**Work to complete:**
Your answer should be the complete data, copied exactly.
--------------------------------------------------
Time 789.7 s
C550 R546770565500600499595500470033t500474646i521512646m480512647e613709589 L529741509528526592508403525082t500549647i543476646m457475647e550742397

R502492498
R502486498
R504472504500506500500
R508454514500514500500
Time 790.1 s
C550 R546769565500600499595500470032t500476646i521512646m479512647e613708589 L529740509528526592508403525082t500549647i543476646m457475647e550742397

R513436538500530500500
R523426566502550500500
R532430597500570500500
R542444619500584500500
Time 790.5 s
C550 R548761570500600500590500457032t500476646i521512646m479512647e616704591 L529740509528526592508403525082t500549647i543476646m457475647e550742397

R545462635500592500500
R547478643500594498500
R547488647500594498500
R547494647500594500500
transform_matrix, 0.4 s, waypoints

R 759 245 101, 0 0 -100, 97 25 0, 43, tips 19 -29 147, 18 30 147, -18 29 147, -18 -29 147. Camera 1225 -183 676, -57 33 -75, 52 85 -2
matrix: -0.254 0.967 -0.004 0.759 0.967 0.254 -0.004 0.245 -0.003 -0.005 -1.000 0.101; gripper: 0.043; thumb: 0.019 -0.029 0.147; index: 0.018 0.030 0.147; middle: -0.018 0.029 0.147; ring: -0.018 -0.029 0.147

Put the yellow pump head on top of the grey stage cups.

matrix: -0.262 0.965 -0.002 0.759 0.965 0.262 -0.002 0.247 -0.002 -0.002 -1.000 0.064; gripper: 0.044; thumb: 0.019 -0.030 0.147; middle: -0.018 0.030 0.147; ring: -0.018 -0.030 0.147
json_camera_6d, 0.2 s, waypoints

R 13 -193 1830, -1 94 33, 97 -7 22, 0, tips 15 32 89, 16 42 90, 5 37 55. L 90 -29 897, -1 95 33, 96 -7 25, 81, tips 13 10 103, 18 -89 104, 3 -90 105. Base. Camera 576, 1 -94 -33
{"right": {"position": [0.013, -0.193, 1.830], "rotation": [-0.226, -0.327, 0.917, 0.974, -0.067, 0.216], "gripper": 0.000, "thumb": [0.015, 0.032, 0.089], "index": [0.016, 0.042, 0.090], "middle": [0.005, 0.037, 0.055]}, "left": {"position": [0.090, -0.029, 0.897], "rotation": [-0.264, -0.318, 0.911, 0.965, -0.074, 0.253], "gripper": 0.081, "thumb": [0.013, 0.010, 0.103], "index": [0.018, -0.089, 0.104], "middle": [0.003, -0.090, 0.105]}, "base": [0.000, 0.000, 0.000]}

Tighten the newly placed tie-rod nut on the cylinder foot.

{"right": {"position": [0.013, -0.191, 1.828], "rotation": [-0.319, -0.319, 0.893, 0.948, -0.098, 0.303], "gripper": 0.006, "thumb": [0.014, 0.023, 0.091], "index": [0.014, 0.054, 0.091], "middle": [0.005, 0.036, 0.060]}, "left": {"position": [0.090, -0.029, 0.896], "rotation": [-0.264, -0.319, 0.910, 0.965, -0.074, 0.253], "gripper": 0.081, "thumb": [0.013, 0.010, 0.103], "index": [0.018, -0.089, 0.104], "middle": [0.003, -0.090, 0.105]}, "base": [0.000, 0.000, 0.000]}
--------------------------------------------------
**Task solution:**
Time 789.7 s
C550 R546770565500600499595500470033t500474646i521512646m480512647e613709589 L529741509528526592508403525082t500549647i543476646m457475647e550742397

R502492498
R502486498
R504472504500506500500
R508454514500514500500
Time 790.1 s
C550 R546769565500600499595500470032t500476646i521512646m479512647e613708589 L529740509528526592508403525082t500549647i543476646m457475647e550742397

R513436538500530500500
R523426566502550500500
R532430597500570500500
R542444619500584500500
Time 790.5 s
C550 R548761570500600500590500457032t500476646i521512646m479512647e616704591 L529740509528526592508403525082t500549647i543476646m457475647e550742397

R545462635500592500500
R547478643500594498500
R547488647500594498500
R547494647500594500500
transform_matrix, 0.4 s, waypoints

R 759 245 101, 0 0 -100, 97 25 0, 43, tips 19 -29 147, 18 30 147, -18 29 147, -18 -29 147. Camera 1225 -183 676, -57 33 -75, 52 85 -2
matrix: -0.254 0.967 -0.004 0.759 0.967 0.254 -0.004 0.245 -0.003 -0.005 -1.000 0.101; gripper: 0.043; thumb: 0.019 -0.029 0.147; index: 0.018 0.030 0.147; middle: -0.018 0.029 0.147; ring: -0.018 -0.029 0.147

Put the yellow pump head on top of the grey stage cups.

matrix: -0.262 0.965 -0.002 0.759 0.965 0.262 -0.002 0.247 -0.002 -0.002 -1.000 0.064; gripper: 0.044; thumb: 0.019 -0.030 0.147; middle: -0.018 0.030 0.147; ring: -0.018 -0.030 0.147
json_camera_6d, 0.2 s, waypoints

R 13 -193 1830, -1 94 33, 97 -7 22, 0, tips 15 32 89, 16 42 90, 5 37 55. L 90 -29 897, -1 95 33, 96 -7 25, 81, tips 13 10 103, 18 -89 104, 3 -90 105. Base. Camera 576, 1 -94 -33
{"right": {"position": [0.013, -0.193, 1.830], "rotation": [-0.226, -0.327, 0.917, 0.974, -0.067, 0.216], "gripper": 0.000, "thumb": [0.015, 0.032, 0.089], "index": [0.016, 0.042, 0.090], "middle": [0.005, 0.037, 0.055]}, "left": {"position": [0.090, -0.029, 0.897], "rotation": [-0.264, -0.318, 0.911, 0.965, -0.074, 0.253], "gripper": 0.081, "thumb": [0.013, 0.010, 0.103], "index": [0.018, -0.089, 0.104], "middle": [0.003, -0.090, 0.105]}, "base": [0.000, 0.000, 0.000]}

Tighten the newly placed tie-rod nut on the cylinder foot.

{"right": {"position": [0.013, -0.191, 1.828], "rotation": [-0.319, -0.319, 0.893, 0.948, -0.098, 0.303], "gripper": 0.006, "thumb": [0.014, 0.023, 0.091], "index": [0.014, 0.054, 0.091], "middle": [0.005, 0.036, 0.060]}, "left": {"position": [0.090, -0.029, 0.896], "rotation": [-0.264, -0.319, 0.910, 0.965, -0.074, 0.253], "gripper": 0.081, "thumb": [0.013, 0.010, 0.103], "index": [0.018, -0.089, 0.104], "middle": [0.003, -0.090, 0.105]}, "base": [0.000, 0.000, 0.000]}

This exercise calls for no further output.